Crash A320 : les recherches ont repris à l'aube

La chute non expliquée de l'appareil aurait duré au total huit minutes. [BORIS HORVAT / AFP]

La France se trouve sous le choc après le crash de l’appareil de Germanwings, dans une région montagneuse particulièrement difficile d’accès. Le travail d'enquête a repris mercredi matin à l'aube avec l'héliportage d'une trentaine d'hommes.

 

Il était près de 11h, hier, lorsque la France a replongé dans une scène glaçante qu’elle n’avait plus connue depuis une décennie. Celle du Concorde en flammes s’écrasant après son décollage de Roissy, en 2000.

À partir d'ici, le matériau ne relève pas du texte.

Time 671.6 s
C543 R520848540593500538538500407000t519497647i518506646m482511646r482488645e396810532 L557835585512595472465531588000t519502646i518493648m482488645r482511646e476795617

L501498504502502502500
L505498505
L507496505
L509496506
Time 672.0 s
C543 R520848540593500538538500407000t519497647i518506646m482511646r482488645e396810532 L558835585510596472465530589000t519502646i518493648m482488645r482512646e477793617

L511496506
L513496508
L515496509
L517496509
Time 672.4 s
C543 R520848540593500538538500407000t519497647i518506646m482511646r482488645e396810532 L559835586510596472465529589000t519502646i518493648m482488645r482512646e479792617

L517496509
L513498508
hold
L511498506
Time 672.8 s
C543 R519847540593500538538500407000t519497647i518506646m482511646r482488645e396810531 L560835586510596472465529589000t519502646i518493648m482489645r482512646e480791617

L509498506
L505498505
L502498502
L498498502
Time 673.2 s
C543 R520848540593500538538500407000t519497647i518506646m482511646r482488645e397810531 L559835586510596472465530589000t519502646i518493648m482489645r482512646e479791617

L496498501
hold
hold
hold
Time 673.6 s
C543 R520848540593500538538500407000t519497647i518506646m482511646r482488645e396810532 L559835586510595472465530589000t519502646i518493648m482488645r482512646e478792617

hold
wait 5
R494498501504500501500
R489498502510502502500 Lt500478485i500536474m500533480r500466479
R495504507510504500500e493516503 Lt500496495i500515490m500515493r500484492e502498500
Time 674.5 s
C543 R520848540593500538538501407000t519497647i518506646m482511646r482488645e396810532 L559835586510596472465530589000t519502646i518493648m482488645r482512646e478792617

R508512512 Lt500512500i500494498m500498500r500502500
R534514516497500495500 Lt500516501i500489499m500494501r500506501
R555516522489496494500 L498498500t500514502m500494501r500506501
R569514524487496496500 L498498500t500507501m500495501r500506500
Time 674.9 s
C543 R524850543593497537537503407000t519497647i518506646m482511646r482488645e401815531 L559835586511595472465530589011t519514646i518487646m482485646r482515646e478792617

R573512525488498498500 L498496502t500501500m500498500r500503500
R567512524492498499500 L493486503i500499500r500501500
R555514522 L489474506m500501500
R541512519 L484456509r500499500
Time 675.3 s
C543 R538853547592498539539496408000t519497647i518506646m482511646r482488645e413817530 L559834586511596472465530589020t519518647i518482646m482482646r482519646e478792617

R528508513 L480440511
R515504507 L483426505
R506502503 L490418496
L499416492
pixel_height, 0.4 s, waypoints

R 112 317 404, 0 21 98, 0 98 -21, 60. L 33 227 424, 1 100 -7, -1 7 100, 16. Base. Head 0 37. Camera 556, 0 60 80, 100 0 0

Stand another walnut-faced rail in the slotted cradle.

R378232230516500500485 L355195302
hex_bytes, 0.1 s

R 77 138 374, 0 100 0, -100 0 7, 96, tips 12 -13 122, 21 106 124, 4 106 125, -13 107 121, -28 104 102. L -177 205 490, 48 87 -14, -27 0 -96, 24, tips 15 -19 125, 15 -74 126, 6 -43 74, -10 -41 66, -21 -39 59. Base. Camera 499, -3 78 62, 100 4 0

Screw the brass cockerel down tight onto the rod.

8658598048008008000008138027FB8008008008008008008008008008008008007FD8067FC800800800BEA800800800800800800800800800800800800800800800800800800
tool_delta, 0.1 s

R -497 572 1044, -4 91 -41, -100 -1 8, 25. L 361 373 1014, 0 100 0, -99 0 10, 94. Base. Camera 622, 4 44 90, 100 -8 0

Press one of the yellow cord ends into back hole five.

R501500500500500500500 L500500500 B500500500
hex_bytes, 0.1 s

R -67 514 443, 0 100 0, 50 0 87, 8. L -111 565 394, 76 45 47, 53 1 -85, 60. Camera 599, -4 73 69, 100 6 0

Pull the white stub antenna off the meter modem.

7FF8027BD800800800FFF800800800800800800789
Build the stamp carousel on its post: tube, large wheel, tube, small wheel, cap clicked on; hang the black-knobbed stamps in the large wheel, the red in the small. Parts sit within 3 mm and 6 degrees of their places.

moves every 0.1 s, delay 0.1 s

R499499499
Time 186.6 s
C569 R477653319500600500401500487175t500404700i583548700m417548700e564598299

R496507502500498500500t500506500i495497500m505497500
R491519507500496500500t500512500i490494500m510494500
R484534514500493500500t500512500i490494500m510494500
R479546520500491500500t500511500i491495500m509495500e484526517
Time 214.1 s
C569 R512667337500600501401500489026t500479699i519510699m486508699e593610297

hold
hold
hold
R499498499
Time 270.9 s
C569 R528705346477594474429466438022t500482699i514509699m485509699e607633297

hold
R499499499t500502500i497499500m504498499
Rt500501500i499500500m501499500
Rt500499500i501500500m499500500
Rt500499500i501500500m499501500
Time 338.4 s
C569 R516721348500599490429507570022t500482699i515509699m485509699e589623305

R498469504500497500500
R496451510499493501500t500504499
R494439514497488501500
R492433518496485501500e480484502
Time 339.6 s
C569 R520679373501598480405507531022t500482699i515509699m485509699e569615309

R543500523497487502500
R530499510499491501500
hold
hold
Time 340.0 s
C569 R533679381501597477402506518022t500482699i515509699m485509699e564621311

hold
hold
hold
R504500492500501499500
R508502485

L’accident de l’Airbus A320 de la compagnie Germanwings, survenu près du Vernet, dans les Alpes-de-Haute-Provence, n’a semble-t-il laissé aucune chance à ses 150 passagers, pour la plupart Allemands et Espagnols. Une tragédie qui constitue, si aucun survivant n’est retrouvé, la pire catastrophe aérienne sur le territoire français depuis trente ans.

 

Des recherches en haute altitude

Sur les écrans de télévision, le bal des hélicoptères, car les secours français mobilisés peinent à accéder aux lieux du drame. En cause, la topographie du terrain. L’avion s’est en effet écrasé à 1 500 m d’altitude, au cœur du massif de l’Estrop, et ses débris se sont éparpillés à flanc de montagne sur environ un hectare.

Des centaines de pompiers et gendarmes ont donc tenté toute la journée d’accéder à cette zone inaccessible aux véhicules, pour notamment acheminer des projecteurs permettant de poursuivre les recherches pendant la soirée. Elles reprendront mercredi matin à l'aube avec l'héliportage d'une trentaine d'hommes. Plus bas, dans le village de Seyne-les-Alpes, un PC opérationnel a dans le même temps été établi afin de coordonner l’enquête qui démarre. 

 

Un scénario encore mystérieux

La découverte d’une des boîtes noires de l’avion, hier en fin d’après-midi, pourrait rapidement aider les autorités. Mais les causes du crash restent, pour l’heure, un mystère.

Reliant Barcelone à Düsseldorf, l’appareil passait au-dessus des Alpes lorsqu’il a été déclaré en détresse à 10h30 par la Direction générale de l’aviation civile (DGAC). Germanwings a, elle, perdu le contact avec son appareil à 10h53 alors qu’il se trouvait à une altitude de 6 000 pieds, soit moins de 2 000 mètres.

Sa chute, non expliquée, aurait duré au total huit minutes. Mais pourquoi un tel décrochage ? Selon la compagnie, le pilote était expérimenté et naviguait depuis plus de dix ans. L’appareil, opérationnel depuis 1991, avait quant à lui subi une révision complète l’été dernier. D’après Lufthansa, maison-mère de Germanwings, la piste de l’accident ne fait guère de doute. Mais le Premier ministre, Manuel Valls, n’écartait hier soir «aucune hypothèse».

 

Merkel, Hollande et Rajoy mercredi sur place

En marge de l’enquête, l’émotion suscitée a dépassé les frontières françaises. La chancelière allemande Angela Merkel, «bouleversée», sera ainsi présente aujourd’hui dans les Alpes au côté de François Hollande, tout comme Mariano Rajoy, le chef du gouvernement espagnol.

Alors qu’un deuil national de trois jours a été décrété en Espagne, ce dernier prendra le relais de Felipe VI, forcé d’annuler hier la visite d’Etat qu’il venait d’entamer en France. Le roi devait s’exprimer cet après-midi devant les députés, qui ont observé hier une minute de silence pour les victimes.